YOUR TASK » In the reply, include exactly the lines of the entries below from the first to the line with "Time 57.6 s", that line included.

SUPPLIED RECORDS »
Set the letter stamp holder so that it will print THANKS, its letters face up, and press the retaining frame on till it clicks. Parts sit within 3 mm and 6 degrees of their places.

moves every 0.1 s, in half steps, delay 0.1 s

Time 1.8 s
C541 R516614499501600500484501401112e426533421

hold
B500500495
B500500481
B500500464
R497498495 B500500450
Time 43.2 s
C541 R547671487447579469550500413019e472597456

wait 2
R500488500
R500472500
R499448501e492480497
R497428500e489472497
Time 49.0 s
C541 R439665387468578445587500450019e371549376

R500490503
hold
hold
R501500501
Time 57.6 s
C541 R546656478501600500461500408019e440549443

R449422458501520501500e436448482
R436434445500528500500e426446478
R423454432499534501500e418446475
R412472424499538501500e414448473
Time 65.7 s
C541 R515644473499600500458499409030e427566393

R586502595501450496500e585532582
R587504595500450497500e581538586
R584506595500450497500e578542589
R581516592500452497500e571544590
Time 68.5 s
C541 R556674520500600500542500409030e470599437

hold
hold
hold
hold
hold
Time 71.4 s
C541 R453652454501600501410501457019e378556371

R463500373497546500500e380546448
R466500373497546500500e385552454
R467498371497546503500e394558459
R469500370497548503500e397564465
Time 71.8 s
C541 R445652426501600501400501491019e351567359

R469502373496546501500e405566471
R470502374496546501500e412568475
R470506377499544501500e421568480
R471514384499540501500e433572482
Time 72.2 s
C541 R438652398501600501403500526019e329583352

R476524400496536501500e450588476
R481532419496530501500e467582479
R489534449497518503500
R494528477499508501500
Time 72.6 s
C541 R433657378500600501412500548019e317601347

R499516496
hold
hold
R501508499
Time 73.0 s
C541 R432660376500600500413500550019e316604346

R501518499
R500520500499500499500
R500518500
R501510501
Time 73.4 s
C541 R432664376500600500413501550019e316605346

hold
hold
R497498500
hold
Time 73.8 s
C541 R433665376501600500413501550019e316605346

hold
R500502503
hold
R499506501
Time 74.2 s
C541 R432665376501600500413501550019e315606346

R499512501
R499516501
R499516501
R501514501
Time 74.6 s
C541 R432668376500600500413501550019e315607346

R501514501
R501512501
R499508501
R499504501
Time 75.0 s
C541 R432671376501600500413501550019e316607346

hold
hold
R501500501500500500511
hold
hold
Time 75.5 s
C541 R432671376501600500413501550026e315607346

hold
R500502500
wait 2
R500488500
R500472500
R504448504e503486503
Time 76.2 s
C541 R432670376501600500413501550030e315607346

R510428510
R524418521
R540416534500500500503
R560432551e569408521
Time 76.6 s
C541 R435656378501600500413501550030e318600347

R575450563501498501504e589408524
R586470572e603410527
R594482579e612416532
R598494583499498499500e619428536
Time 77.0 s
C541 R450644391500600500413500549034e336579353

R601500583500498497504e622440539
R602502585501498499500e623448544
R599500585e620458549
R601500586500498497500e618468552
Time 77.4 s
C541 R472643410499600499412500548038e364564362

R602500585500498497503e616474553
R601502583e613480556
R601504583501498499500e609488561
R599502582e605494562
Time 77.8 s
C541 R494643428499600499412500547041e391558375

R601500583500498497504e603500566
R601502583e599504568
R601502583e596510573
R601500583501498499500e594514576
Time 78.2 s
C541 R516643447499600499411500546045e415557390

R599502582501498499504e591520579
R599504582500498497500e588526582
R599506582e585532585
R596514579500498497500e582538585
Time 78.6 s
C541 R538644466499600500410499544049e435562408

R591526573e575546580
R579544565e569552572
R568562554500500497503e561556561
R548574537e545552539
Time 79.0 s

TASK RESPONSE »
Set the letter stamp holder so that it will print THANKS, its letters face up, and press the retaining frame on till it clicks. Parts sit within 3 mm and 6 degrees of their places.

moves every 0.1 s, in half steps, delay 0.1 s

Time 1.8 s
C541 R516614499501600500484501401112e426533421

hold
B500500495
B500500481
B500500464
R497498495 B500500450
Time 43.2 s
C541 R547671487447579469550500413019e472597456

wait 2
R500488500
R500472500
R499448501e492480497
R497428500e489472497
Time 49.0 s
C541 R439665387468578445587500450019e371549376

R500490503
hold
hold
R501500501
Time 57.6 s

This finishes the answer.